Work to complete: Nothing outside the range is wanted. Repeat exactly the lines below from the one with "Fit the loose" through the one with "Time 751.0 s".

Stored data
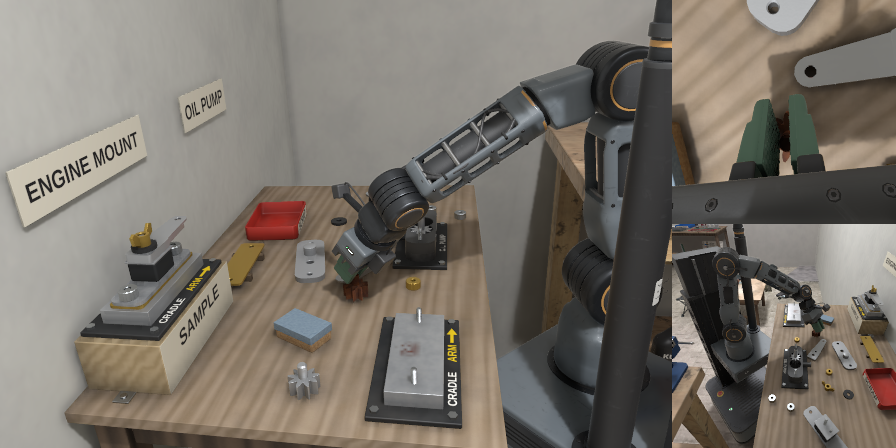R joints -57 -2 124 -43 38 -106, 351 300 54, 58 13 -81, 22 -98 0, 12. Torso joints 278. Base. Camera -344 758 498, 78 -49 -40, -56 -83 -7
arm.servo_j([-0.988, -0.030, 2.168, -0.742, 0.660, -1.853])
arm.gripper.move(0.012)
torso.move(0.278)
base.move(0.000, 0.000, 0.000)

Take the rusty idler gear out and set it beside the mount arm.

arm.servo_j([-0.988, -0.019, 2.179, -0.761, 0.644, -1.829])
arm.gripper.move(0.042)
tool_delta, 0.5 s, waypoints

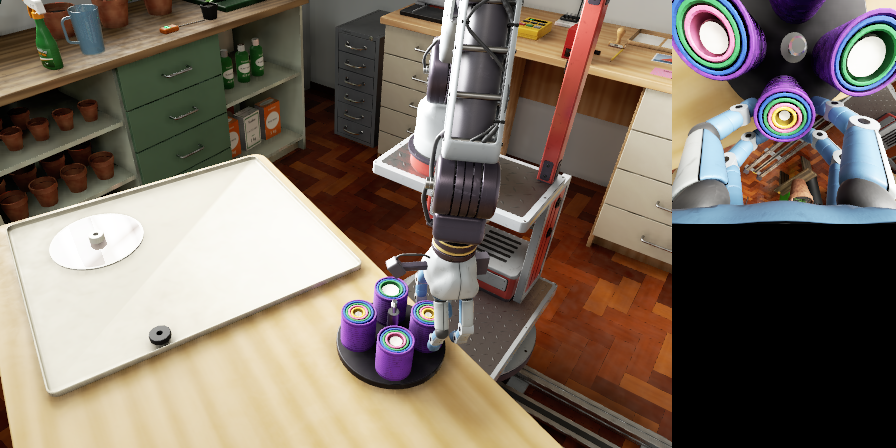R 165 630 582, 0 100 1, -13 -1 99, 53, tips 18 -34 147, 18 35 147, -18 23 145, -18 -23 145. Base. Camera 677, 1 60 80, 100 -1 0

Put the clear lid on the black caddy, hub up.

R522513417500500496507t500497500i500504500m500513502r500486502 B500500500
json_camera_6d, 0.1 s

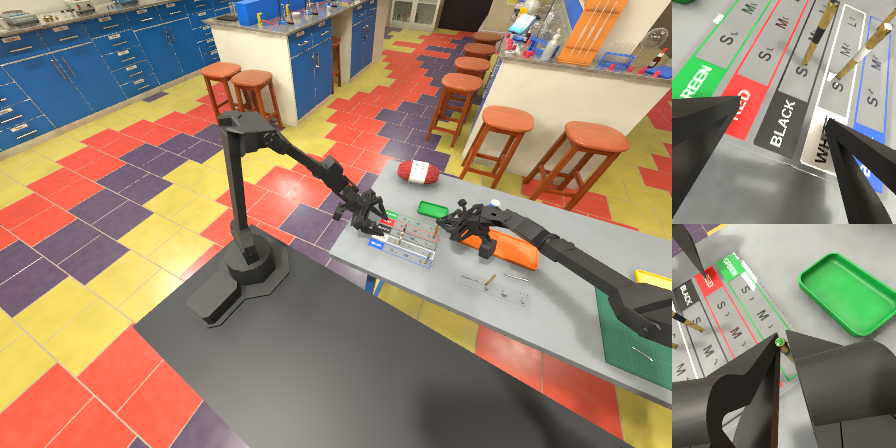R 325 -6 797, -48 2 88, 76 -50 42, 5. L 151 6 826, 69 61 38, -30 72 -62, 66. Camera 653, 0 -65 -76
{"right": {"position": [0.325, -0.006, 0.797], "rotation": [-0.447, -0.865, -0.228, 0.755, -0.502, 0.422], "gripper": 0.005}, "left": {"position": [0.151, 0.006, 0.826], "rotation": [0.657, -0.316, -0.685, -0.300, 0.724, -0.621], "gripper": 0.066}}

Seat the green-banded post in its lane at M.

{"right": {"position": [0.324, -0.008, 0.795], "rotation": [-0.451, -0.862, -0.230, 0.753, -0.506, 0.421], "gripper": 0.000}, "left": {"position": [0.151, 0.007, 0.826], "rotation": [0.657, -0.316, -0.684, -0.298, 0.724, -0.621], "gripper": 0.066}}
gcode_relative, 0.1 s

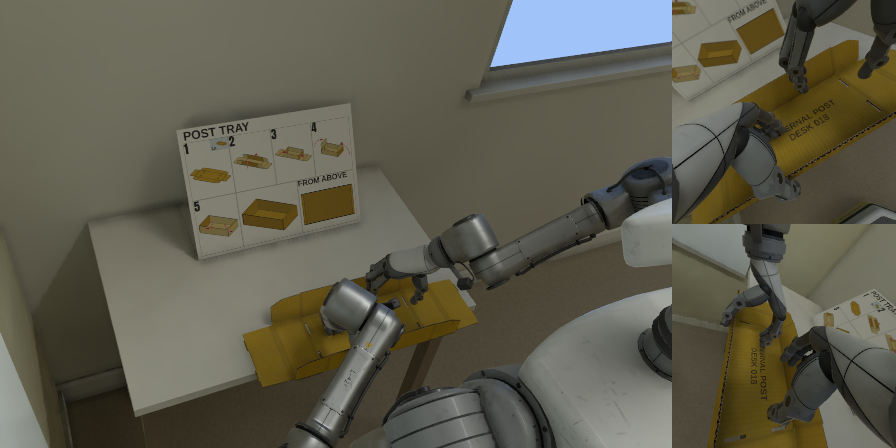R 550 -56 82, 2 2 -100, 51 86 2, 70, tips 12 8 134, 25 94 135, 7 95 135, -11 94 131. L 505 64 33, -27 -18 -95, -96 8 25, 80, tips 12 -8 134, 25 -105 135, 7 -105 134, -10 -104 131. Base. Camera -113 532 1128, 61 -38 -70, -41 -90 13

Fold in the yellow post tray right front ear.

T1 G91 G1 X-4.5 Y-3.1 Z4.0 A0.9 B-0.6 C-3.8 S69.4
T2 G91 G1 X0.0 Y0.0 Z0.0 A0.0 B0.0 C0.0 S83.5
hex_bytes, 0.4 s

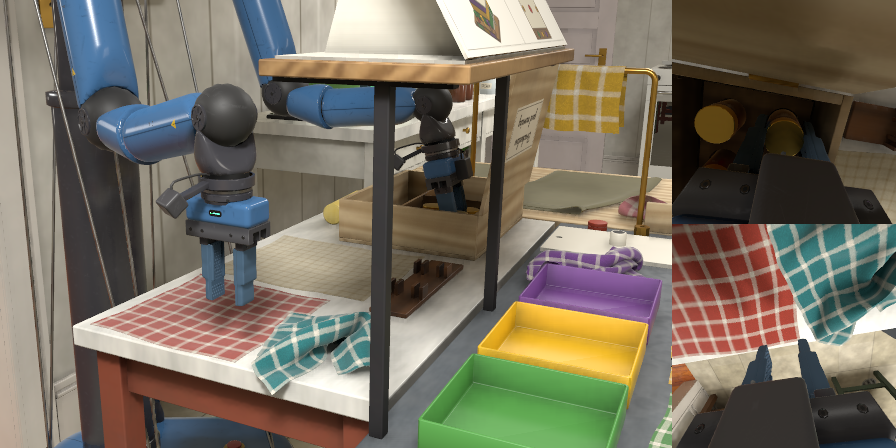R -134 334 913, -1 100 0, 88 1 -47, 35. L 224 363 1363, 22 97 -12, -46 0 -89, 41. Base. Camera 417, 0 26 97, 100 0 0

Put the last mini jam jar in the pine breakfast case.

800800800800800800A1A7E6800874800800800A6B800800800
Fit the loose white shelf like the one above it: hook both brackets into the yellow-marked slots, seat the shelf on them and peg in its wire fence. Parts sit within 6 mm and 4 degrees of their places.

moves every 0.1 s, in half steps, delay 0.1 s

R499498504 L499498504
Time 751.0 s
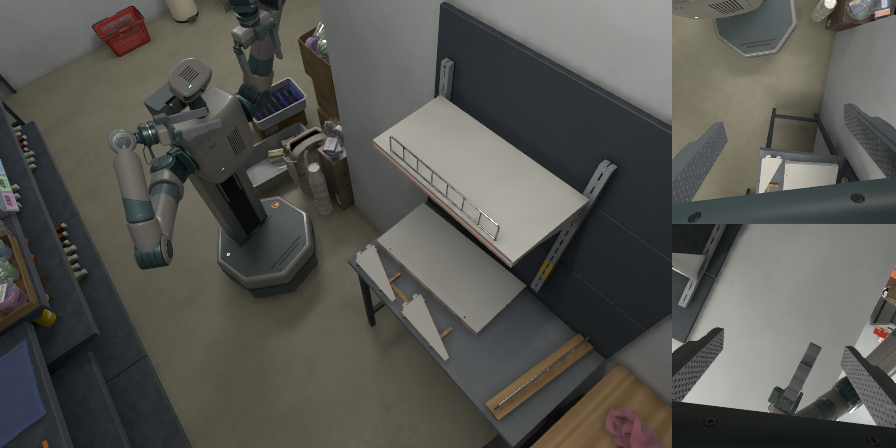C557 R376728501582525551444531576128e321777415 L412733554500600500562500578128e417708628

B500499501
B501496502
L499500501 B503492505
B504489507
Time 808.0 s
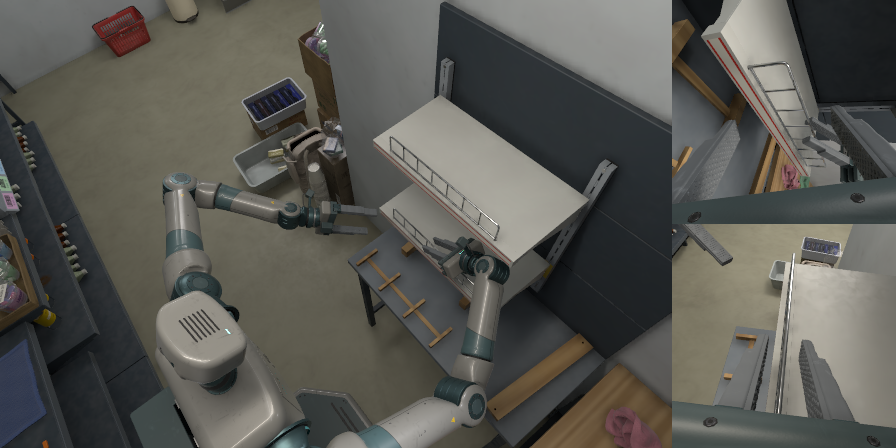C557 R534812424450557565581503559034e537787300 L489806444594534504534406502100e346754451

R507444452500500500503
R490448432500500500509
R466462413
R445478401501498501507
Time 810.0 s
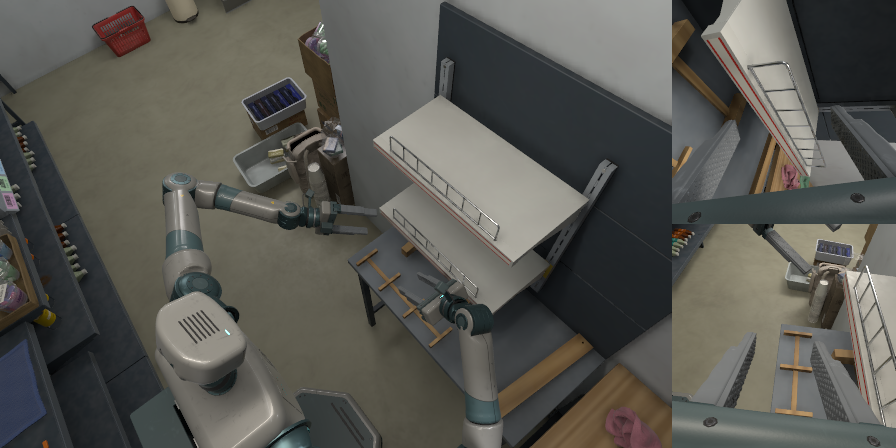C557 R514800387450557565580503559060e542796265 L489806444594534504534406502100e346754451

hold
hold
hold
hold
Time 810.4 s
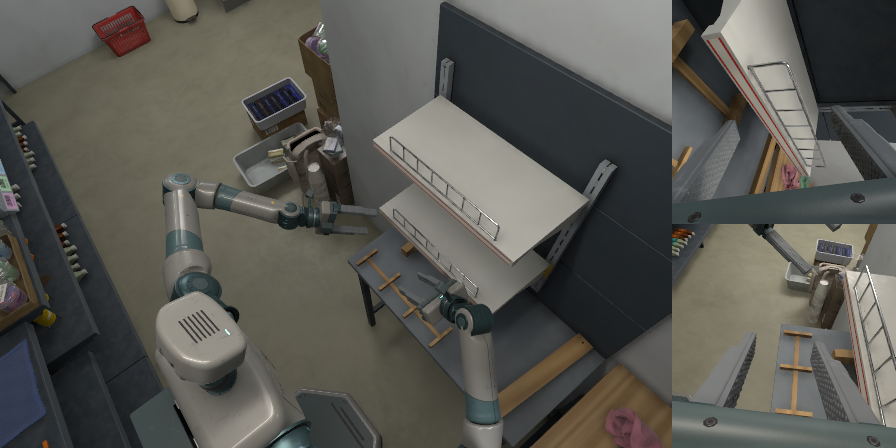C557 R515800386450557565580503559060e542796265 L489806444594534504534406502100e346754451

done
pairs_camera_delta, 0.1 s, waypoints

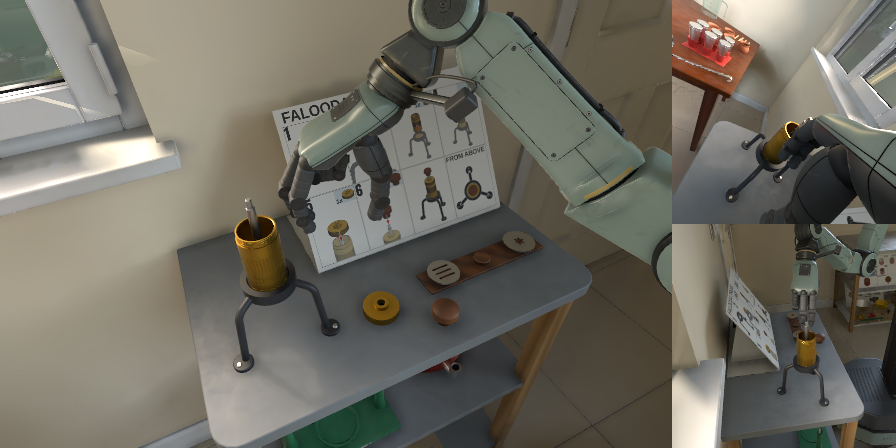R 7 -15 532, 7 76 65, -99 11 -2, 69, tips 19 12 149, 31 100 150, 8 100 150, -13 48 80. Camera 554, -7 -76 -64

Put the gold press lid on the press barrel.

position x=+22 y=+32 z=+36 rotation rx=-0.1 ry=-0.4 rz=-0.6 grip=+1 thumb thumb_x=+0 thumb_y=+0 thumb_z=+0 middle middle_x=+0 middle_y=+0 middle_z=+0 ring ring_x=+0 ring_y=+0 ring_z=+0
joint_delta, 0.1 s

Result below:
Fit the loose white shelf like the one above it: hook both brackets into the yellow-marked slots, seat the shelf on them and peg in its wire fence. Parts sit within 6 mm and 4 degrees of their places.

moves every 0.1 s, in half steps, delay 0.1 s

R499498504 L499498504
Time 751.0 s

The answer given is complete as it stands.